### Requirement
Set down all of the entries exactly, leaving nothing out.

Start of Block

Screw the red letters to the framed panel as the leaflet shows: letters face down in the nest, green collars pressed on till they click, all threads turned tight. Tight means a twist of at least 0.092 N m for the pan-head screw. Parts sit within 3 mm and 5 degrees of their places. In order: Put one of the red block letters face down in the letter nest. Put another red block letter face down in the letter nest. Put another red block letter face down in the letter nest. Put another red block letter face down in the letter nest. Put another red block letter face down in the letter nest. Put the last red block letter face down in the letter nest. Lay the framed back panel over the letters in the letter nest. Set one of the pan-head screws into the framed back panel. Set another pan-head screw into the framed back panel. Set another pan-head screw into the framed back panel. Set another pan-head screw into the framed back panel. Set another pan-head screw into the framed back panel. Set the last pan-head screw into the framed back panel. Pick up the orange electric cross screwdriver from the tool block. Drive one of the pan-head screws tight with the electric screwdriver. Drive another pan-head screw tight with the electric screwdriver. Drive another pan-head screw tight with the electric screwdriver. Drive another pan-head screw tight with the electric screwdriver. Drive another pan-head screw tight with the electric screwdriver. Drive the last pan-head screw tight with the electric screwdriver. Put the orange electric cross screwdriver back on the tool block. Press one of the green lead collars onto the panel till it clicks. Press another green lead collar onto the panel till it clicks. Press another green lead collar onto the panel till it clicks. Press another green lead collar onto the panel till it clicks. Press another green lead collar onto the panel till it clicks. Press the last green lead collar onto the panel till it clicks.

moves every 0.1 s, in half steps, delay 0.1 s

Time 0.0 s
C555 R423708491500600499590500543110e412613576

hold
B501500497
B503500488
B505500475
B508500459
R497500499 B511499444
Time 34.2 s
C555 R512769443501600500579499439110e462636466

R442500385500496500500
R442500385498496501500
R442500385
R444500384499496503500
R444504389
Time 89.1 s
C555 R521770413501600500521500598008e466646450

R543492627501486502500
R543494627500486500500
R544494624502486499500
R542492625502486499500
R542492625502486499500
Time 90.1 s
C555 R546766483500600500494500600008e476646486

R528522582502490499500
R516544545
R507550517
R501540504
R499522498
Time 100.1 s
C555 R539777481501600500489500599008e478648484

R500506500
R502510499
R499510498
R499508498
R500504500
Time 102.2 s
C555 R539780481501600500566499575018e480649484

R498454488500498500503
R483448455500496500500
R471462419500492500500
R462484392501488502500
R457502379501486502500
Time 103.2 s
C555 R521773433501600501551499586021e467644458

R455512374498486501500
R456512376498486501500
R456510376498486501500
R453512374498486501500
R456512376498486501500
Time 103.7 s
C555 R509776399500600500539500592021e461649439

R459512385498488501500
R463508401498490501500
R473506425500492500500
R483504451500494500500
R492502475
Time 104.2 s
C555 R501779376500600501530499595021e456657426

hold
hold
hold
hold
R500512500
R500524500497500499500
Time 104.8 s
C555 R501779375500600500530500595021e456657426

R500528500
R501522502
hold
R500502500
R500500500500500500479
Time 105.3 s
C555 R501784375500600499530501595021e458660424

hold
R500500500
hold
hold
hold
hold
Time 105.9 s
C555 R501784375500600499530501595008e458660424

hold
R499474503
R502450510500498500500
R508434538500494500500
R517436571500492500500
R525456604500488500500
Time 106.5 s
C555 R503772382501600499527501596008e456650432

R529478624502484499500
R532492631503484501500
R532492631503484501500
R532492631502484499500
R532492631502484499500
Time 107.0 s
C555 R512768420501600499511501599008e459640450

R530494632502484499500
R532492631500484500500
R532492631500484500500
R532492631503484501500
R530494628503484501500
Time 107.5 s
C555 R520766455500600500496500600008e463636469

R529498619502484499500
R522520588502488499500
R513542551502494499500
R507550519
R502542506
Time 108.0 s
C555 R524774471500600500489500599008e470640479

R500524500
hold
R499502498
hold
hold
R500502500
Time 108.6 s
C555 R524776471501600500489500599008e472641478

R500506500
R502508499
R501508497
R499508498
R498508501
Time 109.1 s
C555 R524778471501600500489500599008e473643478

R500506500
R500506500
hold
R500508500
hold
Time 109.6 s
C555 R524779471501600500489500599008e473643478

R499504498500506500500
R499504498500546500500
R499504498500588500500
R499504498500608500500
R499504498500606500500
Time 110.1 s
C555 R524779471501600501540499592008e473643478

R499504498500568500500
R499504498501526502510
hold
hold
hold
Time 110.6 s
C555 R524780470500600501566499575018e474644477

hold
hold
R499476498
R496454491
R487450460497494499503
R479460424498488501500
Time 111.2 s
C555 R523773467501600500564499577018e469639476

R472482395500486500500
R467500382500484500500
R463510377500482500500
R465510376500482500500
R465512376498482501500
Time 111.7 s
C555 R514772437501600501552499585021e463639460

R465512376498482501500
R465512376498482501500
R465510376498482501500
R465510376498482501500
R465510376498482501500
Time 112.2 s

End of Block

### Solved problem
Screw the red letters to the framed panel as the leaflet shows: letters face down in the nest, green collars pressed on till they click, all threads turned tight. Tight means a twist of at least 0.092 N m for the pan-head screw. Parts sit within 3 mm and 5 degrees of their places. In order: Put one of the red block letters face down in the letter nest. Put another red block letter face down in the letter nest. Put another red block letter face down in the letter nest. Put another red block letter face down in the letter nest. Put another red block letter face down in the letter nest. Put the last red block letter face down in the letter nest. Lay the framed back panel over the letters in the letter nest. Set one of the pan-head screws into the framed back panel. Set another pan-head screw into the framed back panel. Set another pan-head screw into the framed back panel. Set another pan-head screw into the framed back panel. Set another pan-head screw into the framed back panel. Set the last pan-head screw into the framed back panel. Pick up the orange electric cross screwdriver from the tool block. Drive one of the pan-head screws tight with the electric screwdriver. Drive another pan-head screw tight with the electric screwdriver. Drive another pan-head screw tight with the electric screwdriver. Drive another pan-head screw tight with the electric screwdriver. Drive another pan-head screw tight with the electric screwdriver. Drive the last pan-head screw tight with the electric screwdriver. Put the orange electric cross screwdriver back on the tool block. Press one of the green lead collars onto the panel till it clicks. Press another green lead collar onto the panel till it clicks. Press another green lead collar onto the panel till it clicks. Press another green lead collar onto the panel till it clicks. Press another green lead collar onto the panel till it clicks. Press the last green lead collar onto the panel till it clicks.

moves every 0.1 s, in half steps, delay 0.1 s

Time 0.0 s
C555 R423708491500600499590500543110e412613576

hold
B501500497
B503500488
B505500475
B508500459
R497500499 B511499444
Time 34.2 s
C555 R512769443501600500579499439110e462636466

R442500385500496500500
R442500385498496501500
R442500385
R444500384499496503500
R444504389
Time 89.1 s
C555 R521770413501600500521500598008e466646450

R543492627501486502500
R543494627500486500500
R544494624502486499500
R542492625502486499500
R542492625502486499500
Time 90.1 s
C555 R546766483500600500494500600008e476646486

R528522582502490499500
R516544545
R507550517
R501540504
R499522498
Time 100.1 s
C555 R539777481501600500489500599008e478648484

R500506500
R502510499
R499510498
R499508498
R500504500
Time 102.2 s
C555 R539780481501600500566499575018e480649484

R498454488500498500503
R483448455500496500500
R471462419500492500500
R462484392501488502500
R457502379501486502500
Time 103.2 s
C555 R521773433501600501551499586021e467644458

R455512374498486501500
R456512376498486501500
R456510376498486501500
R453512374498486501500
R456512376498486501500
Time 103.7 s
C555 R509776399500600500539500592021e461649439

R459512385498488501500
R463508401498490501500
R473506425500492500500
R483504451500494500500
R492502475
Time 104.2 s
C555 R501779376500600501530499595021e456657426

hold
hold
hold
hold
R500512500
R500524500497500499500
Time 104.8 s
C555 R501779375500600500530500595021e456657426

R500528500
R501522502
hold
R500502500
R500500500500500500479
Time 105.3 s
C555 R501784375500600499530501595021e458660424

hold
R500500500
hold
hold
hold
hold
Time 105.9 s
C555 R501784375500600499530501595008e458660424

hold
R499474503
R502450510500498500500
R508434538500494500500
R517436571500492500500
R525456604500488500500
Time 106.5 s
C555 R503772382501600499527501596008e456650432

R529478624502484499500
R532492631503484501500
R532492631503484501500
R532492631502484499500
R532492631502484499500
Time 107.0 s
C555 R512768420501600499511501599008e459640450

R530494632502484499500
R532492631500484500500
R532492631500484500500
R532492631503484501500
R530494628503484501500
Time 107.5 s
C555 R520766455500600500496500600008e463636469

R529498619502484499500
R522520588502488499500
R513542551502494499500
R507550519
R502542506
Time 108.0 s
C555 R524774471500600500489500599008e470640479

R500524500
hold
R499502498
hold
hold
R500502500
Time 108.6 s
C555 R524776471501600500489500599008e472641478

R500506500
R502508499
R501508497
R499508498
R498508501
Time 109.1 s
C555 R524778471501600500489500599008e473643478

R500506500
R500506500
hold
R500508500
hold
Time 109.6 s
C555 R524779471501600500489500599008e473643478

R499504498500506500500
R499504498500546500500
R499504498500588500500
R499504498500608500500
R499504498500606500500
Time 110.1 s
C555 R524779471501600501540499592008e473643478

R499504498500568500500
R499504498501526502510
hold
hold
hold
Time 110.6 s
C555 R524780470500600501566499575018e474644477

hold
hold
R499476498
R496454491
R487450460497494499503
R479460424498488501500
Time 111.2 s
C555 R523773467501600500564499577018e469639476

R472482395500486500500
R467500382500484500500
R463510377500482500500
R465510376500482500500
R465512376498482501500
Time 111.7 s
C555 R514772437501600501552499585021e463639460

R465512376498482501500
R465512376498482501500
R465510376498482501500
R465510376498482501500
R465510376498482501500
Time 112.2 s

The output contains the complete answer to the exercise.